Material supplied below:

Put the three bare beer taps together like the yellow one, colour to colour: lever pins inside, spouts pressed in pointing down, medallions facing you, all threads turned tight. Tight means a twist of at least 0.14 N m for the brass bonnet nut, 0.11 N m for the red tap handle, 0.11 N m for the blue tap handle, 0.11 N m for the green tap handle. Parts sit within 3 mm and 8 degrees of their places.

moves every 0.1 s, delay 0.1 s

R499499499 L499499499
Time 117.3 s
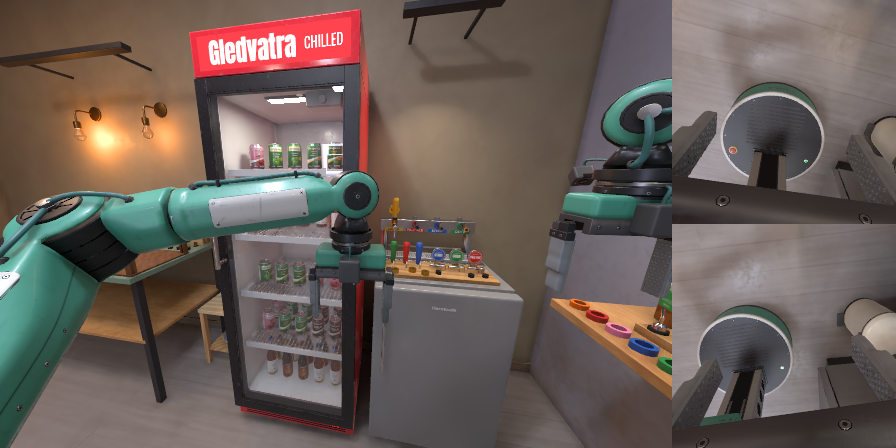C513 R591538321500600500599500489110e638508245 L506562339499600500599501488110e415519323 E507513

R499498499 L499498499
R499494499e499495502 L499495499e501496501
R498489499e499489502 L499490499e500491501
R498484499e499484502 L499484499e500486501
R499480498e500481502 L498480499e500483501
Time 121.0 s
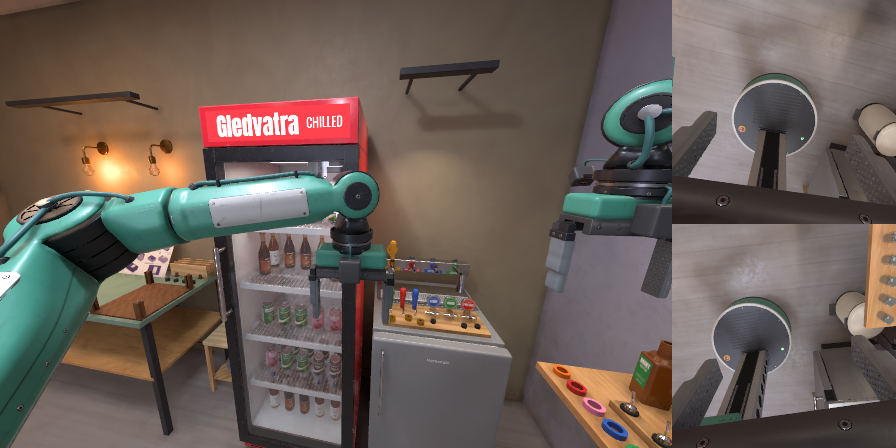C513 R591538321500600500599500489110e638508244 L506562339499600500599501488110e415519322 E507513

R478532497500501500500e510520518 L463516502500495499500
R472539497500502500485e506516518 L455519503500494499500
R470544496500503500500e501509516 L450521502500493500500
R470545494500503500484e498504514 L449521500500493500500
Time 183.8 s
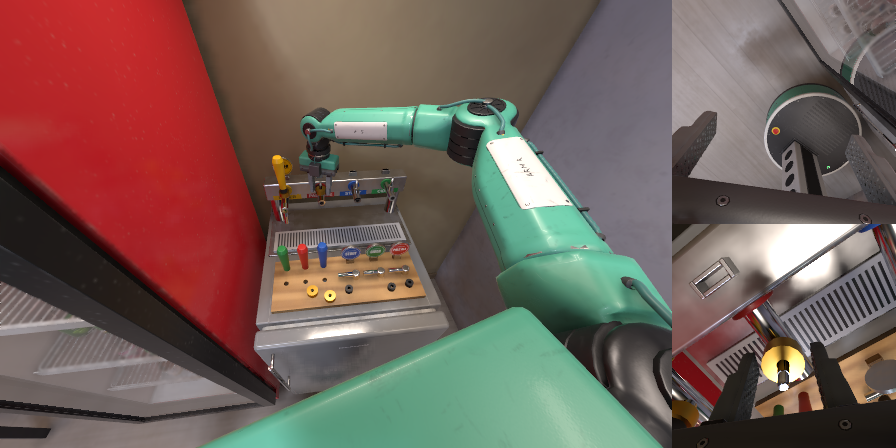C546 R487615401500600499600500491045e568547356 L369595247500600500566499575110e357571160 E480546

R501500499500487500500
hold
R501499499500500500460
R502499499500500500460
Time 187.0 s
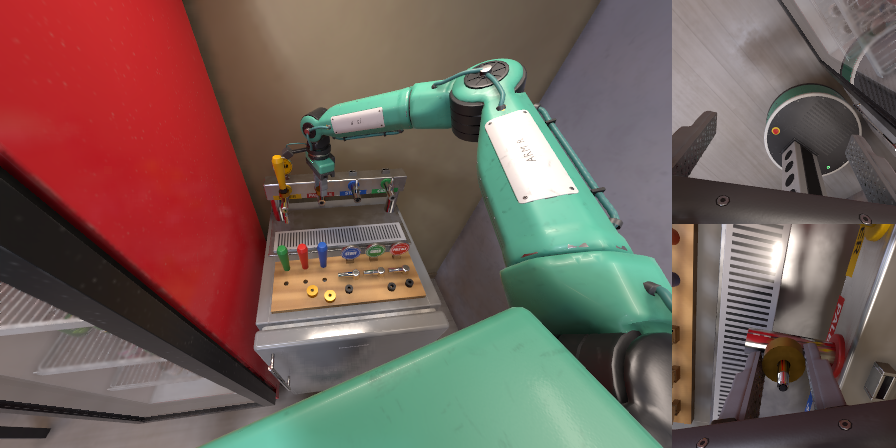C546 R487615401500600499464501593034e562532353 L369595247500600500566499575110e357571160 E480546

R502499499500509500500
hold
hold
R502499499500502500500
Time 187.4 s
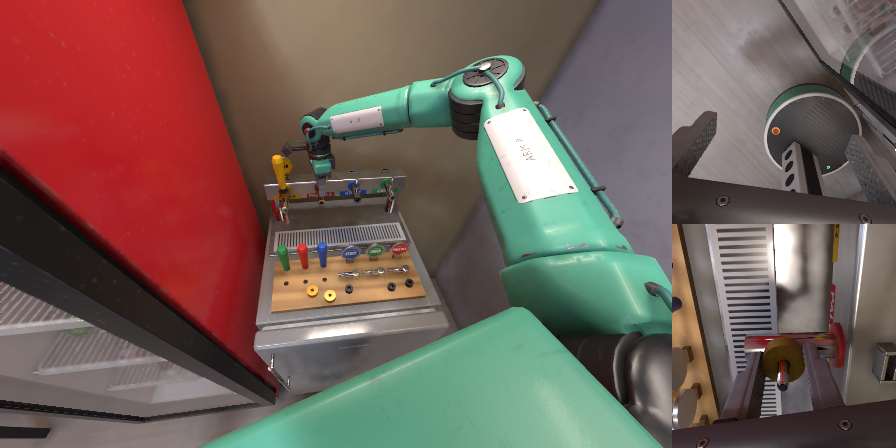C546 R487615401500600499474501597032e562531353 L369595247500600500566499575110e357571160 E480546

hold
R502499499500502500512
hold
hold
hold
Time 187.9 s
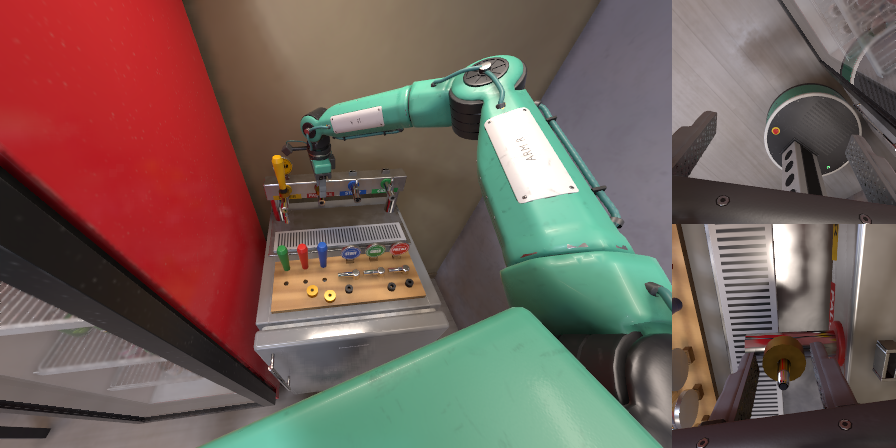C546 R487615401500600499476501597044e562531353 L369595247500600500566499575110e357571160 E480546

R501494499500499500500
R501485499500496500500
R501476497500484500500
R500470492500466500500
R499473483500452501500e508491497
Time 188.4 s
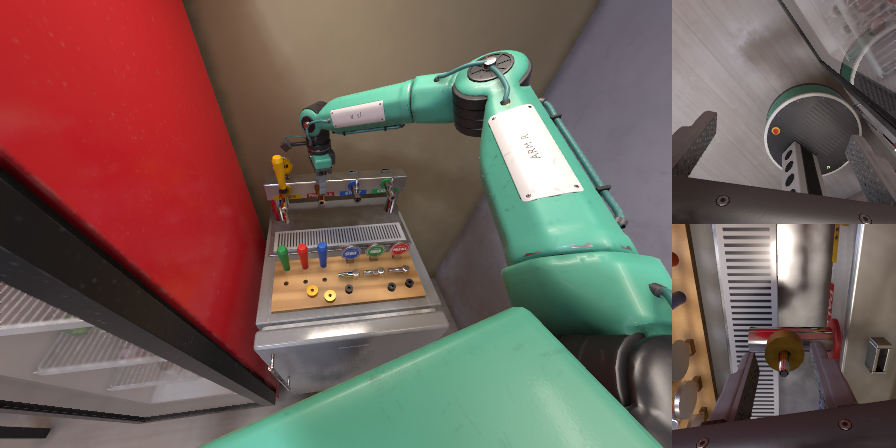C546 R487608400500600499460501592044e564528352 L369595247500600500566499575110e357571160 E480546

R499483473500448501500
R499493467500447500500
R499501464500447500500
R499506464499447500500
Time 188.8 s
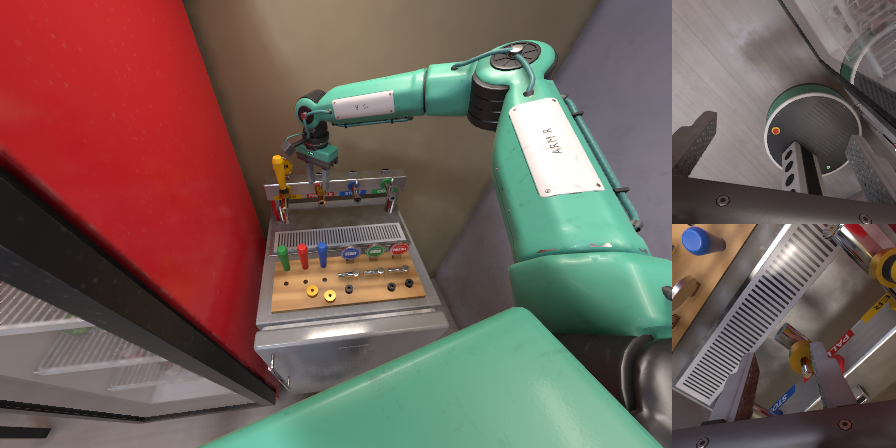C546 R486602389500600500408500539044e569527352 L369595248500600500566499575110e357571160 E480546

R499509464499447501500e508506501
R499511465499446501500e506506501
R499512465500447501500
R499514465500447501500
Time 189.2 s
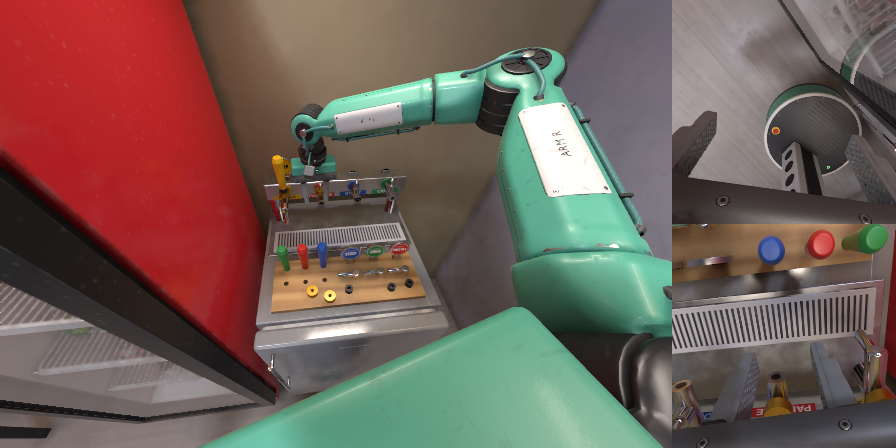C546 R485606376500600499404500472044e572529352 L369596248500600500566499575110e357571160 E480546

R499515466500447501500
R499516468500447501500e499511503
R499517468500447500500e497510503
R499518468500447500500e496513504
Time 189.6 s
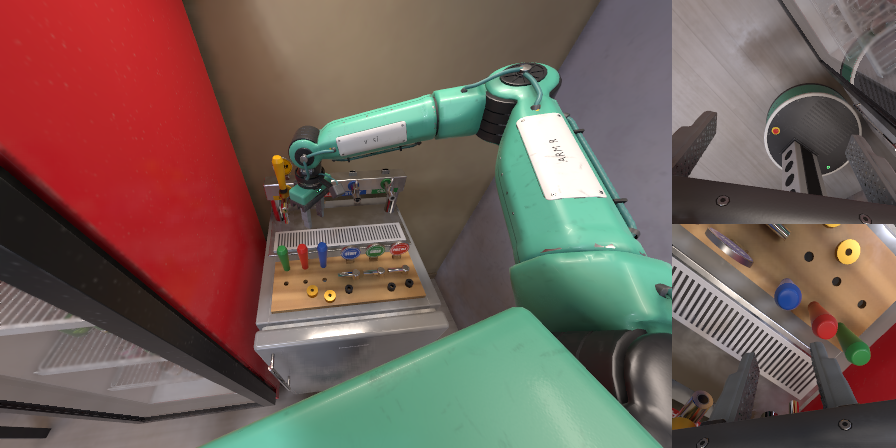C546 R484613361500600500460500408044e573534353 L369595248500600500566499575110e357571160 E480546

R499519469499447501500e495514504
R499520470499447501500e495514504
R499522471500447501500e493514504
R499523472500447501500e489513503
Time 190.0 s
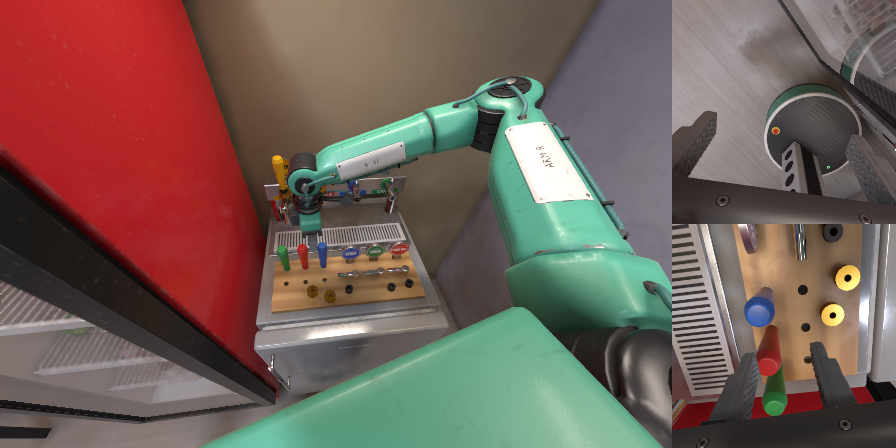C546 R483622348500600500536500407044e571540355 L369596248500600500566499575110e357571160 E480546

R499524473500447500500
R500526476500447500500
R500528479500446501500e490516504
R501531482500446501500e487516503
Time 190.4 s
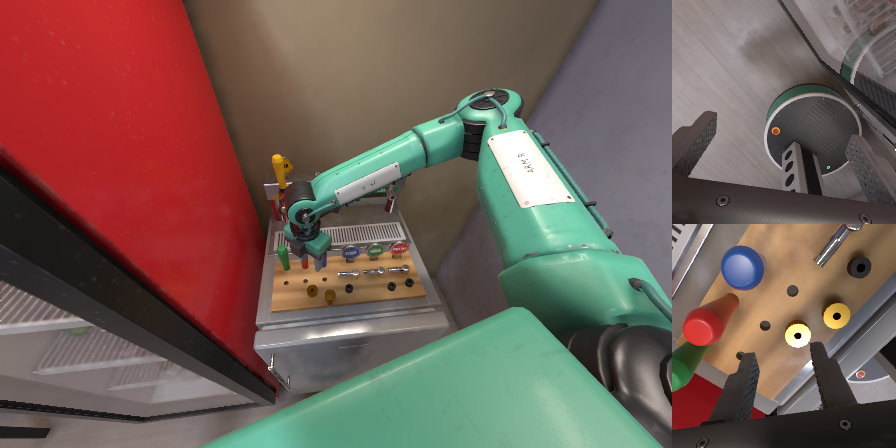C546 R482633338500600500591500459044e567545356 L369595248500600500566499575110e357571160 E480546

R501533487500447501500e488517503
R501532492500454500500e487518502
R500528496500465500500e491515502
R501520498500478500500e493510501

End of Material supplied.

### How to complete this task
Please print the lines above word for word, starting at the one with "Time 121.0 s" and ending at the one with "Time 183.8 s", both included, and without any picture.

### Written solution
Time 121.0 s
C513 R591538321500600500599500489110e638508244 L506562339499600500599501488110e415519322 E507513

R478532497500501500500e510520518 L463516502500495499500
R472539497500502500485e506516518 L455519503500494499500
R470544496500503500500e501509516 L450521502500493500500
R470545494500503500484e498504514 L449521500500493500500
Time 183.8 s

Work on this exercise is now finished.